Four Hours of Fury, by James M. Fenelon**

I love good military history, and so when I saw this title I requested and received a review copy, thanks to Net Galley and Scribner. It’s for sale now, but I can’t recommend it to you.

One of the first things I do when I read a new author in this genre is to check notes and sources.  A first rate military historian will have multiple sources for each fact cited, and a reasonably good one will have a variety of sources, primary sources being most desirable.

Fenelon doesn’t do this. Much of his information hangs on a single source, and often these are not well integrated. This is the first time I have seen military history published by a major house, that uses Wikipedia as a source. All of the history teachers I know send their students back to do a rewrite if they hinge their citations on Wiki, and if teenagers aren’t allowed to do it, I cannot think why Scribner permitted it.

What drew me to the book is the paratroopers. There seems to be a spate of these coming out right now, and I find it fascinating subject material. There’s also a trend, of which this book is also an example, of embracing the brave German troops against whom American forces fought, and not unnecessarily, either. I could get behind this trend more easily were it more universal, but somehow U.S. historians are quick to recognize the shared humanity of former enemies that are Caucasian, and others, not so much. If I could see one, just ONE WWII history that recounts kind of brave actions on the part of the Japanese during this conflict, I would be a good deal less cranky.
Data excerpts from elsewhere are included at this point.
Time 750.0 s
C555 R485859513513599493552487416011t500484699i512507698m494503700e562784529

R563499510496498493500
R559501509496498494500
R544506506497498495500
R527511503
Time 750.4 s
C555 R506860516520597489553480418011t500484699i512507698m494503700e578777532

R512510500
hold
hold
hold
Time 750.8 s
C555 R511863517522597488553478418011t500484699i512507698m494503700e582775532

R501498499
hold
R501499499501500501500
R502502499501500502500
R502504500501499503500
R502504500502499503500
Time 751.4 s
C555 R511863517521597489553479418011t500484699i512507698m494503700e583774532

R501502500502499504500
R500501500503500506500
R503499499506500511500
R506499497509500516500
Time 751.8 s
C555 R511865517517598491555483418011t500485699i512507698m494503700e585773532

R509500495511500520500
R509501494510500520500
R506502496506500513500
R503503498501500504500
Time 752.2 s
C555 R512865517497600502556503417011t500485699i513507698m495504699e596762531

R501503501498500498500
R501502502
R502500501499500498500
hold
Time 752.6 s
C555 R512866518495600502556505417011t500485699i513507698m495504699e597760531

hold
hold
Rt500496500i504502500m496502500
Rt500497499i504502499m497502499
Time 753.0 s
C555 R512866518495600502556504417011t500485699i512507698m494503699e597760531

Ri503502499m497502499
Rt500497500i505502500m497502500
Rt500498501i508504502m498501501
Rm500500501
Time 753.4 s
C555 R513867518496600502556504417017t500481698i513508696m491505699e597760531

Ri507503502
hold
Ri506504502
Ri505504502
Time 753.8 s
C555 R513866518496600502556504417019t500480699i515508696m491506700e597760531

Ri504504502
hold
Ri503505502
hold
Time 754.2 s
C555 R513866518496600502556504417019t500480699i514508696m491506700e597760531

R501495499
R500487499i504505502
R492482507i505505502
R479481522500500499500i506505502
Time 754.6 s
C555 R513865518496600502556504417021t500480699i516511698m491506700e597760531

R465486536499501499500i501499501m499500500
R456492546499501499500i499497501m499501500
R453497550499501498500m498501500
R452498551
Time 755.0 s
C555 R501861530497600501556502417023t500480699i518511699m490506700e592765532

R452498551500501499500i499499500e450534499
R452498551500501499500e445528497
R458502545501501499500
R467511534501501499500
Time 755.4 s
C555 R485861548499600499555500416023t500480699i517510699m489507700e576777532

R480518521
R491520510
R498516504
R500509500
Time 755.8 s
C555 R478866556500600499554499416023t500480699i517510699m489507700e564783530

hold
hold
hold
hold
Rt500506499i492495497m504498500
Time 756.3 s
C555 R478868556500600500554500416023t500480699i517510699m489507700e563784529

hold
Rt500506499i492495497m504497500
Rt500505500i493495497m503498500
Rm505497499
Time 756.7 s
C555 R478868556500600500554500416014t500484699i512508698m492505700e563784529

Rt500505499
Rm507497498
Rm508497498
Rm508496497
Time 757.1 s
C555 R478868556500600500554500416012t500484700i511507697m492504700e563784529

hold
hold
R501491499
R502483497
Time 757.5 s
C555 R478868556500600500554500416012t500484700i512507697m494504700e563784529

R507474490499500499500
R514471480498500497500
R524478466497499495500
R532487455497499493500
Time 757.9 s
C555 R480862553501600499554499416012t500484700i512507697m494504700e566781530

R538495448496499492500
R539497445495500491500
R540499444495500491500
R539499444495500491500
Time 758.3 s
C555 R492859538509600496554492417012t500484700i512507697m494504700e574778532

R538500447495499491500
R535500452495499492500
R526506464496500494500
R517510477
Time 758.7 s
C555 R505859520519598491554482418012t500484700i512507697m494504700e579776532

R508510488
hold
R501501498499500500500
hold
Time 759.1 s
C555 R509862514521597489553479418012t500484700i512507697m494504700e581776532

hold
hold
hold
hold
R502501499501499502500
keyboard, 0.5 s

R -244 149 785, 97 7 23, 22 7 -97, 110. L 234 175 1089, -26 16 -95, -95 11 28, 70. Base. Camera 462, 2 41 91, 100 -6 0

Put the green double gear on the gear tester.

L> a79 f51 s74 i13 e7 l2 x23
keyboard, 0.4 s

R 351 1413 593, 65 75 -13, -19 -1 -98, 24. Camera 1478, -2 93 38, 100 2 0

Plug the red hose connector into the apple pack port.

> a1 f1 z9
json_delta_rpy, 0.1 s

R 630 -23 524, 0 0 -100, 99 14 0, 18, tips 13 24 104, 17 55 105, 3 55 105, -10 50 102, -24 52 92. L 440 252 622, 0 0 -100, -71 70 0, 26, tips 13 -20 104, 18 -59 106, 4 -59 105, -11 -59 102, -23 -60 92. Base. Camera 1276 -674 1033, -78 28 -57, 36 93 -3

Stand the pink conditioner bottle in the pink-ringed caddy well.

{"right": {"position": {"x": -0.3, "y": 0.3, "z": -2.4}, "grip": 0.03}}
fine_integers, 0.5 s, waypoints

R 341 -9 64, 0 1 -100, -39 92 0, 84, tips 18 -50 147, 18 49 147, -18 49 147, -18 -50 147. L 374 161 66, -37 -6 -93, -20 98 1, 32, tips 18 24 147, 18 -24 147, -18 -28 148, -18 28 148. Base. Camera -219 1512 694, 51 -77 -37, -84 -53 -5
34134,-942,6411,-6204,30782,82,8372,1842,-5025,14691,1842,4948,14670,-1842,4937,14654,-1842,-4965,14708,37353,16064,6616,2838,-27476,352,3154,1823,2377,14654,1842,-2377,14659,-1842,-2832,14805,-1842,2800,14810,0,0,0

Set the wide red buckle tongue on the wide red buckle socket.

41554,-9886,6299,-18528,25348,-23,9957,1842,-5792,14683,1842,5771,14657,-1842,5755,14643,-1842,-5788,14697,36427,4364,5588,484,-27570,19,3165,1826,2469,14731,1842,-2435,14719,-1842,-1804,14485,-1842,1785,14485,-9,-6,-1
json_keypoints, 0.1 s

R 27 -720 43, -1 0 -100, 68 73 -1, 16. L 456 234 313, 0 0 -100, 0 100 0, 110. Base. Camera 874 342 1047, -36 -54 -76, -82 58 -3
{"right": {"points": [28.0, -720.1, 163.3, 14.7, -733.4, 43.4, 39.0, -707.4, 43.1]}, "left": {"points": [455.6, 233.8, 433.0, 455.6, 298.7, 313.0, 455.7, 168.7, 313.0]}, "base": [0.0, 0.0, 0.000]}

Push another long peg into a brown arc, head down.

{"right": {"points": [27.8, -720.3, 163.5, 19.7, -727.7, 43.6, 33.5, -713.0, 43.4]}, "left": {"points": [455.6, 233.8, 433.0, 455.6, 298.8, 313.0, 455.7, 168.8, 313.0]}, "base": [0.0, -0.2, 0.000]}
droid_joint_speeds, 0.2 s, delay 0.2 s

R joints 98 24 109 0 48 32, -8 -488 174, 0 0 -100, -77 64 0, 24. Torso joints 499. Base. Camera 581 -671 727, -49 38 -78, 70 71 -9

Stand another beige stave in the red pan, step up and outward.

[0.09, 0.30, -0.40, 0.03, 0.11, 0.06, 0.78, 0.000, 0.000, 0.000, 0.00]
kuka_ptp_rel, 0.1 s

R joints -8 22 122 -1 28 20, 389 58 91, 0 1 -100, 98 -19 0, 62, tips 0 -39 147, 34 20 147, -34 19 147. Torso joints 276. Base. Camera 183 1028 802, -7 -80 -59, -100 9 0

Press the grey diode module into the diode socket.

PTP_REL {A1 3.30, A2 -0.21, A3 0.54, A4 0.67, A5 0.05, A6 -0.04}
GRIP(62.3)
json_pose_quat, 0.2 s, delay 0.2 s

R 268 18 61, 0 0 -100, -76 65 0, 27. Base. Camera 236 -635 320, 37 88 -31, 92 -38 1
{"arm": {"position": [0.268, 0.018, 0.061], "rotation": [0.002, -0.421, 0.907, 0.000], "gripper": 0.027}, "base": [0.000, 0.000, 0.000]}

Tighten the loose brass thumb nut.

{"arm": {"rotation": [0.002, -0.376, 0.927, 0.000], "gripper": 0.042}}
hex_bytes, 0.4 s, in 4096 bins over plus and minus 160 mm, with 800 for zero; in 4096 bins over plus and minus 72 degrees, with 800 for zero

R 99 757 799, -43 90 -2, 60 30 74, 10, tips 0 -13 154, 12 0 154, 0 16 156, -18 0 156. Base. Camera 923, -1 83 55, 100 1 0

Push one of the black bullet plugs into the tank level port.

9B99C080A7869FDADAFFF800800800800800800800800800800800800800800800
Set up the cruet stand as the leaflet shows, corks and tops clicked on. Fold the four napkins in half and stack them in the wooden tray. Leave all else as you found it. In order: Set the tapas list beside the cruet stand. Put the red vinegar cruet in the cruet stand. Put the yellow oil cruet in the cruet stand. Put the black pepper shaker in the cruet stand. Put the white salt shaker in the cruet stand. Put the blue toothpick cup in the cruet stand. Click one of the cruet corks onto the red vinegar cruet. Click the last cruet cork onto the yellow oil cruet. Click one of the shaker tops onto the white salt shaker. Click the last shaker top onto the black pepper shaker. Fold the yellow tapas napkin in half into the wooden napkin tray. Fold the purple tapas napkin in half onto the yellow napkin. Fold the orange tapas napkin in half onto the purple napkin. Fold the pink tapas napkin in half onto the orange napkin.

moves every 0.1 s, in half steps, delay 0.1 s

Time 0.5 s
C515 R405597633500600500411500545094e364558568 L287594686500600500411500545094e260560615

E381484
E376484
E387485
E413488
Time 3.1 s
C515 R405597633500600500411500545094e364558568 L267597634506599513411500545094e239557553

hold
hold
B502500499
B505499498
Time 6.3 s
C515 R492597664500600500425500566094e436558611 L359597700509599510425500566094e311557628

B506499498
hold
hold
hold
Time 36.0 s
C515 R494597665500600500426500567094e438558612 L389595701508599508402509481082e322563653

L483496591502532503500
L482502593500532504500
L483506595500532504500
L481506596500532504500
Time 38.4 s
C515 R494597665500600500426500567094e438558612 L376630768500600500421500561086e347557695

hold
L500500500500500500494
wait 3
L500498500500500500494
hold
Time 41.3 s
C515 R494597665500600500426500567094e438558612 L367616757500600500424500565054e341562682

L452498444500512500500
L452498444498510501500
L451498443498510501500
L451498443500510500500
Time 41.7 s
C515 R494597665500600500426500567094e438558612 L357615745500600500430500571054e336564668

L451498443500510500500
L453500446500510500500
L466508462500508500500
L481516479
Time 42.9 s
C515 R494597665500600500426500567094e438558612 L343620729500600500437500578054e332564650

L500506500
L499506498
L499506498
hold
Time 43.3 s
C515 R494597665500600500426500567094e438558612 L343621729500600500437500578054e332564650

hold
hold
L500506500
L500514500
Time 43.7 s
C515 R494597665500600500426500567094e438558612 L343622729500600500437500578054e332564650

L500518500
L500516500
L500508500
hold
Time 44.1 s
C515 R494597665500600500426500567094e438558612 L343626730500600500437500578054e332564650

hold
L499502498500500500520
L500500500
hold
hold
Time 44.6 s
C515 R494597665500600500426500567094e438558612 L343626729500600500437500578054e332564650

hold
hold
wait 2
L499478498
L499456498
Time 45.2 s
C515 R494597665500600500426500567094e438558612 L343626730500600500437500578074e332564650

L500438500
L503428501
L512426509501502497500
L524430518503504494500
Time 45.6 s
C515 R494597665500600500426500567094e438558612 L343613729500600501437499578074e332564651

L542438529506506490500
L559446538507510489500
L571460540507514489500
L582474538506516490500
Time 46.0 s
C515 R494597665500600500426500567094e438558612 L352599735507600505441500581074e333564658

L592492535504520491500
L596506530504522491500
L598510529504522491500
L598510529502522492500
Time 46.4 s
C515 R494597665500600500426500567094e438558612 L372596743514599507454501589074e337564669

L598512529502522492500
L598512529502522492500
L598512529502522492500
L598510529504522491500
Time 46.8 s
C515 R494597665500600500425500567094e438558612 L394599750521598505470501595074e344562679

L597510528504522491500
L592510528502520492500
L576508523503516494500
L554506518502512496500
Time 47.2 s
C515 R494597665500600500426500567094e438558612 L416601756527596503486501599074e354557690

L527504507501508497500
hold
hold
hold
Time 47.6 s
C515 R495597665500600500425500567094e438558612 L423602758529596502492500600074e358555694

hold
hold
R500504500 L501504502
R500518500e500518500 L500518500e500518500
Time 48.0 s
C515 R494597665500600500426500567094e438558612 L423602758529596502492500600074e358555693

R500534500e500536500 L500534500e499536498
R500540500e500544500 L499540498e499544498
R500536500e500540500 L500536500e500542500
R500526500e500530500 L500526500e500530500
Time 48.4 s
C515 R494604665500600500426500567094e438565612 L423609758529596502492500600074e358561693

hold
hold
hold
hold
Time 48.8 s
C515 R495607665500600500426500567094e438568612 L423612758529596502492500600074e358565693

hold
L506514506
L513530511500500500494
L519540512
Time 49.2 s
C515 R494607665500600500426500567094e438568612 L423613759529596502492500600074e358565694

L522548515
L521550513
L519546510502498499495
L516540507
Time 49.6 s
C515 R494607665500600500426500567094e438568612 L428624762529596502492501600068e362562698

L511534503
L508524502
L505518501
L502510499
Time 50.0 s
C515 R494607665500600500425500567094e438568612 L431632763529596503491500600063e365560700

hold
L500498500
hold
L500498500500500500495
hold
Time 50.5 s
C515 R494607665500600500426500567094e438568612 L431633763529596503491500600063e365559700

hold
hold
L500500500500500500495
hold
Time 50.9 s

Be that as it may, this book is inadequately researched and inadequately documented. It’s not professionally rendered, so if you want to read it, do so critically and evaluate as you read. Get it free or cheaply; don’t pay full price.

Lola’s House, by M. Evelina Galang***-****

LolasHouseDuring World War II, the Japanese Imperial Army forced over 400,000 women into sexual slavery; though the Korean comfort women have been recognized for a long time, the survivors in the Philippines lived with the trauma and appalling social stigmatization for decades, unheard. Recently 173 of them, now very elderly, filed suit against the Japanese government. This collection includes interviews with 16 Filipina women whose lives were ruined by this atrocity. Thanks go to Net Galley and Northwestern University Press for the DRC, which I received early and free in exchange for this honest review. The collection is for sale now.

This is a rough read, hard to push through for the very thing that makes it valuable: it tells the women’s experiences in their own words. And they want to be heard. For decades, nobody, including their own families, has been willing to listen to them. After experiencing cruel, sadistic torture, they were greeted, upon the army’s departure, as social pariahs. Their countrymen let them know that nobody wants anything to do with a woman that’s been touched, penetrated, harmed in many unspeakable ways by the Japanese. They were called “Japanese leftovers.” Thus, their nightmare at the hands of the enemy was worsened by a subsequent nightmare at the hands of those they thought would console them.

And so as you can imagine, it’s not an enjoyable book. It isn’t intended to be.

Galang is also Filipina, and she weaves her own story in with that of her subjects. I would have preferred that she restrict herself to the topic; whereas including her own memoir may be cathartic, it also slows the pace. There are also snippets of untranslated Tagalog, and although this may resonate for those that are bilingual, context didn’t make the passages clear much of the time, and so I was left with the choice to either run to my desktop, type in the passages, translate them and return to the text, or just skip them and read on. It didn’t take me long to decide on the latter.

So as a general read for the lover of history, I can’t recommend this book, but for the researcher, it’s a gold mine. There is information here that you won’t find anywhere else. There are primary documents end to end here. I can imagine any number of thesis topics for which this work would be pivotal.

For the researcher, this is a four star read.